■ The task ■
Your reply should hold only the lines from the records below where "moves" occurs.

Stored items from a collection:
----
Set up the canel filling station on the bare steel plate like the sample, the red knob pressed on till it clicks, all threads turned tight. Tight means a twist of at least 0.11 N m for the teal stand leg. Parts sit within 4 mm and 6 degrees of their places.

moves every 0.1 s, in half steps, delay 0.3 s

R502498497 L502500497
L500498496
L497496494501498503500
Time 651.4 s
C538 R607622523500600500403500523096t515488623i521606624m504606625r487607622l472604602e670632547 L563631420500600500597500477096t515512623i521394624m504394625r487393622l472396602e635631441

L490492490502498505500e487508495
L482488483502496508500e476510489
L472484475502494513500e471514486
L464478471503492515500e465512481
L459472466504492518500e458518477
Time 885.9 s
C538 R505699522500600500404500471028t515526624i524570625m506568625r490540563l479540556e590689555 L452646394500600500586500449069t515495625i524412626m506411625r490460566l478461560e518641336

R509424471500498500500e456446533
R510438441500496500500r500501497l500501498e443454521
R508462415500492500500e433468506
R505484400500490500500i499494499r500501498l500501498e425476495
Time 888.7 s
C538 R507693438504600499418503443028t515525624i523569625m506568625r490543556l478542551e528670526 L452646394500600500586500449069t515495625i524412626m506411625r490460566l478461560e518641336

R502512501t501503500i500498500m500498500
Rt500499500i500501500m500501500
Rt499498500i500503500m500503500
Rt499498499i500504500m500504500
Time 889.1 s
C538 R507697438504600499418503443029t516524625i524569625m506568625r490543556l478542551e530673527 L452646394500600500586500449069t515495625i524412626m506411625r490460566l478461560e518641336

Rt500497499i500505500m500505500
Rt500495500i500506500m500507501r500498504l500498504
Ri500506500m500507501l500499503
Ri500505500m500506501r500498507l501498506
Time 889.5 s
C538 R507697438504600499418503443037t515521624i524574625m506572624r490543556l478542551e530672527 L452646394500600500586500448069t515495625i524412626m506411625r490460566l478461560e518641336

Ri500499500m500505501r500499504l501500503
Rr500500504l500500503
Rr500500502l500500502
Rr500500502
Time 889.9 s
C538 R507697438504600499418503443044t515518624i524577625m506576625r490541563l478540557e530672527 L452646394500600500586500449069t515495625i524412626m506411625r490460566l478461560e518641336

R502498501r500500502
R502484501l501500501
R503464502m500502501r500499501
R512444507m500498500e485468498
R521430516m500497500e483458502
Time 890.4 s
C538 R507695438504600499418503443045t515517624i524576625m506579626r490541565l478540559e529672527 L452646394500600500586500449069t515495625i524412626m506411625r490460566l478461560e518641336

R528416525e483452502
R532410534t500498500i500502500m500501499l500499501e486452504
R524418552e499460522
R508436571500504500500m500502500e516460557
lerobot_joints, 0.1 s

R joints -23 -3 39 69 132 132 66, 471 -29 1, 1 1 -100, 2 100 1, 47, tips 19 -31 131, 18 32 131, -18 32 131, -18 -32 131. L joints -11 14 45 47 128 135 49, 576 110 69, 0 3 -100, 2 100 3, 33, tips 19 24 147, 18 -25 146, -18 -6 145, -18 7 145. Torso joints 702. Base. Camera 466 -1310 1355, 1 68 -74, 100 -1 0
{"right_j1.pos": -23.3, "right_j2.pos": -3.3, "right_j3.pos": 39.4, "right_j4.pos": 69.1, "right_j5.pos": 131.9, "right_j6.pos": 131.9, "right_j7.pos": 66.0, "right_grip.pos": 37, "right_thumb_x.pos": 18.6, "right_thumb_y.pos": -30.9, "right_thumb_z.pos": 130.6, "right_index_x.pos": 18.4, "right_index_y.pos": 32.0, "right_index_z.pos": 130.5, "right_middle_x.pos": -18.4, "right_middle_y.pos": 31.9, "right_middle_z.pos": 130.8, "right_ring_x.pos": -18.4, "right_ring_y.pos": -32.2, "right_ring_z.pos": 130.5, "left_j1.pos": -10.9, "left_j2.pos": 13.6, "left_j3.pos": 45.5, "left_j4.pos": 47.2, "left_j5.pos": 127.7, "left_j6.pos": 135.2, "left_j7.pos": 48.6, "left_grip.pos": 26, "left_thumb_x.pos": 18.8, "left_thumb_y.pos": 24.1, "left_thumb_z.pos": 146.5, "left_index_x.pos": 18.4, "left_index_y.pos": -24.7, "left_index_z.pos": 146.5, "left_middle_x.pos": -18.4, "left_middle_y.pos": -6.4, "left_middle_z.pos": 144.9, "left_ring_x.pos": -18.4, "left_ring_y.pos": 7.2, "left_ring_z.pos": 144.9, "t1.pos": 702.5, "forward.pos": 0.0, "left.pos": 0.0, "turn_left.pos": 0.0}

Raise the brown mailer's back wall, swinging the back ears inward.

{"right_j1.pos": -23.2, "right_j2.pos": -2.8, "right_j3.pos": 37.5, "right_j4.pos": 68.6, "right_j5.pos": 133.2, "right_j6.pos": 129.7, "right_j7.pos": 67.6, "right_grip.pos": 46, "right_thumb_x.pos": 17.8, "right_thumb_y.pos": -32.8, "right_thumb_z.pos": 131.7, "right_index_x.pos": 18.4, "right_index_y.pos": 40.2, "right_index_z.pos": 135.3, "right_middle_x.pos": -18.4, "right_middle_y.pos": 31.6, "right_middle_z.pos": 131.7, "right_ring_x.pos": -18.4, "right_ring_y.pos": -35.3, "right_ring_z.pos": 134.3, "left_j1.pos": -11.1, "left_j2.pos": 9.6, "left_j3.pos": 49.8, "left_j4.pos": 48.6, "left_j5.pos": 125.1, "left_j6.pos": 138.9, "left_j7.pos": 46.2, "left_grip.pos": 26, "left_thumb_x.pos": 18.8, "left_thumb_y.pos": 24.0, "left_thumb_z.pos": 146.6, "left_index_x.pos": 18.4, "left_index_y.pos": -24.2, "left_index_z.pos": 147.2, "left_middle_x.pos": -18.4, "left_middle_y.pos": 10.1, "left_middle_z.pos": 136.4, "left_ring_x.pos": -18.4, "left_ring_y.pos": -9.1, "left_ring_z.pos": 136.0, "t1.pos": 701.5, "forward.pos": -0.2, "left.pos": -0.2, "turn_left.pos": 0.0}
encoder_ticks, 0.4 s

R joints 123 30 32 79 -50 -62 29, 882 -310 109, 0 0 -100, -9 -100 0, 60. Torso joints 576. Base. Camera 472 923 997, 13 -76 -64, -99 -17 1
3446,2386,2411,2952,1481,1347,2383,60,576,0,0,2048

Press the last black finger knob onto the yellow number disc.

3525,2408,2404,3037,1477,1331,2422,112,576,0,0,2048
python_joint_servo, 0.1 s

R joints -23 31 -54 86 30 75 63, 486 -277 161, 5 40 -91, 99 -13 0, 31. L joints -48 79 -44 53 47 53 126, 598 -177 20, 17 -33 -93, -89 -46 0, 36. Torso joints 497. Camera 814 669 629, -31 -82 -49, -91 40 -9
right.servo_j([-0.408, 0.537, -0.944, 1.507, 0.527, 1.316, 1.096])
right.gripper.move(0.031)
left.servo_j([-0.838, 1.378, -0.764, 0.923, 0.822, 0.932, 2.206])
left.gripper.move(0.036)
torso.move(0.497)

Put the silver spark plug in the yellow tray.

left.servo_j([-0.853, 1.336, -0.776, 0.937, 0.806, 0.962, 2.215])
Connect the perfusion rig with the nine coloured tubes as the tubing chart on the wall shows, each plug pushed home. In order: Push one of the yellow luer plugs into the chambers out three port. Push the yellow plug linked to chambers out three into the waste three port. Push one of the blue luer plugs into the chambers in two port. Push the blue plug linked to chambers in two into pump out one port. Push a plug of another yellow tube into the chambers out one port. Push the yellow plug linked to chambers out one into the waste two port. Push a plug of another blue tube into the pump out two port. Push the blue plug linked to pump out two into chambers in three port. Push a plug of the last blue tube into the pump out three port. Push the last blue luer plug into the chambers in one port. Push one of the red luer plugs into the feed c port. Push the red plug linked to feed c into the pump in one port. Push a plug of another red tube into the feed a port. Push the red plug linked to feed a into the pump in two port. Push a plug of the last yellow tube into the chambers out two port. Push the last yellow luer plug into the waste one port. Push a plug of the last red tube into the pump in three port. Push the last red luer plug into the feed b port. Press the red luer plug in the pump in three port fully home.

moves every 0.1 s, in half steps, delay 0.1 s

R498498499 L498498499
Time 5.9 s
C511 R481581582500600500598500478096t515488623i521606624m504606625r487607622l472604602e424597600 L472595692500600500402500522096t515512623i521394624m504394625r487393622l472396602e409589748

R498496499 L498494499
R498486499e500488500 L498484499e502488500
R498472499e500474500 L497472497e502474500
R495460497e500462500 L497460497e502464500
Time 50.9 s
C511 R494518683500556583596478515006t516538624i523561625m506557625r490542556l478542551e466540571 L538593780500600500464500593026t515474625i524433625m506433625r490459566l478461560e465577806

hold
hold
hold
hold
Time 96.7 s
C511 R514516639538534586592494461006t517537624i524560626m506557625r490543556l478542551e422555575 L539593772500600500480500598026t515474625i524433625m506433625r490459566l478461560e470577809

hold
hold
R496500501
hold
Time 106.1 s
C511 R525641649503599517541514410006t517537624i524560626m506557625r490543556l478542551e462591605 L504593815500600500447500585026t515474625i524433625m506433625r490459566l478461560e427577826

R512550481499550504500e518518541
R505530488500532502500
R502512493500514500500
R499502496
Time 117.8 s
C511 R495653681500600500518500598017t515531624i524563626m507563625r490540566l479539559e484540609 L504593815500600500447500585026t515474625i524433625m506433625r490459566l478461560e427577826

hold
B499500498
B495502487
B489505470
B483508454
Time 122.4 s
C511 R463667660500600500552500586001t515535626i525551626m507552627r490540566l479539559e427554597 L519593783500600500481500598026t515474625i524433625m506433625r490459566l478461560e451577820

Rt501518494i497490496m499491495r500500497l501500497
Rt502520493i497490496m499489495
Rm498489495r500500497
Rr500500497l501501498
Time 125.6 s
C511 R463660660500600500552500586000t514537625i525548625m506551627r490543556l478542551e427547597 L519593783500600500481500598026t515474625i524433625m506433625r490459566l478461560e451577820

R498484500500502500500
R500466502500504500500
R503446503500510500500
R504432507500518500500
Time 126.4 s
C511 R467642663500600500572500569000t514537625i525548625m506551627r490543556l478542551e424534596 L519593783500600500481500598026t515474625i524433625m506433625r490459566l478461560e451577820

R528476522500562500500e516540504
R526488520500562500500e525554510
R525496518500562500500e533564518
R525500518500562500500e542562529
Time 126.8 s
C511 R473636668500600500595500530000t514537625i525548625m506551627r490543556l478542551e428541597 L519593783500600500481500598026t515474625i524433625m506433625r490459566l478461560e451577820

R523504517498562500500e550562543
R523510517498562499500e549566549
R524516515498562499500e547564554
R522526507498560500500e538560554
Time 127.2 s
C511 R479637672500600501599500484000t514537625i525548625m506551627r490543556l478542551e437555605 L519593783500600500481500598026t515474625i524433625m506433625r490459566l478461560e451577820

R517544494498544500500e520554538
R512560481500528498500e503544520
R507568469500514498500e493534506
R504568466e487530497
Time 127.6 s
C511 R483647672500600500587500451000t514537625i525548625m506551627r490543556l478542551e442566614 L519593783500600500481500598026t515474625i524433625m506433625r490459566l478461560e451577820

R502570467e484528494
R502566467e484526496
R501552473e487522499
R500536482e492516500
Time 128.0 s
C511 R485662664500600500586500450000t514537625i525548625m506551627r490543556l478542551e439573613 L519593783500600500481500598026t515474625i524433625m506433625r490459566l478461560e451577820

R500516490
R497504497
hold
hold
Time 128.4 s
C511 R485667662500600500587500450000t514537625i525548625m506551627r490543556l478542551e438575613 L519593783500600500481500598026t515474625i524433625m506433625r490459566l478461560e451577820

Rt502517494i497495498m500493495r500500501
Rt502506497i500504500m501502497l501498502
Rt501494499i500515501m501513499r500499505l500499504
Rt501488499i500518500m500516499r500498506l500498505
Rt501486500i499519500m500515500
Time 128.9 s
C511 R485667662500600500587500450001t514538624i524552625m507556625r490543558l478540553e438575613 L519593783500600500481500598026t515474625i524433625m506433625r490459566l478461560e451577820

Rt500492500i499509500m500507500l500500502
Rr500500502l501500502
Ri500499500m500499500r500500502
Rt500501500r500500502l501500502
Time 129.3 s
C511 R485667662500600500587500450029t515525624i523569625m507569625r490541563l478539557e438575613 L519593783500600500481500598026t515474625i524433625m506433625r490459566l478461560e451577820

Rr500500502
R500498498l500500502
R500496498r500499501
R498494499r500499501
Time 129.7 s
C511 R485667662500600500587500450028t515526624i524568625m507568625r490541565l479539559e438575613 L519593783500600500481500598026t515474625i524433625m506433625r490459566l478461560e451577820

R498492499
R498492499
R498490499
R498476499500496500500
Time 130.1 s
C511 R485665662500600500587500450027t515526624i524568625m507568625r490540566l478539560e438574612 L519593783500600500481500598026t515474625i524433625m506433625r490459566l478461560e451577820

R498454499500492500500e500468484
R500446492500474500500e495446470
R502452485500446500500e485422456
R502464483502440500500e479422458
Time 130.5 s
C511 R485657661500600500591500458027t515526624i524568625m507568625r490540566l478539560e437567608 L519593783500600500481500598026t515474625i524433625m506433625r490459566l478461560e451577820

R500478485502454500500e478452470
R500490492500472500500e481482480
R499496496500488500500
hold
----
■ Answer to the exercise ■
moves every 0.1 s, in half steps, delay 0.3 s
moves every 0.1 s, in half steps, delay 0.1 s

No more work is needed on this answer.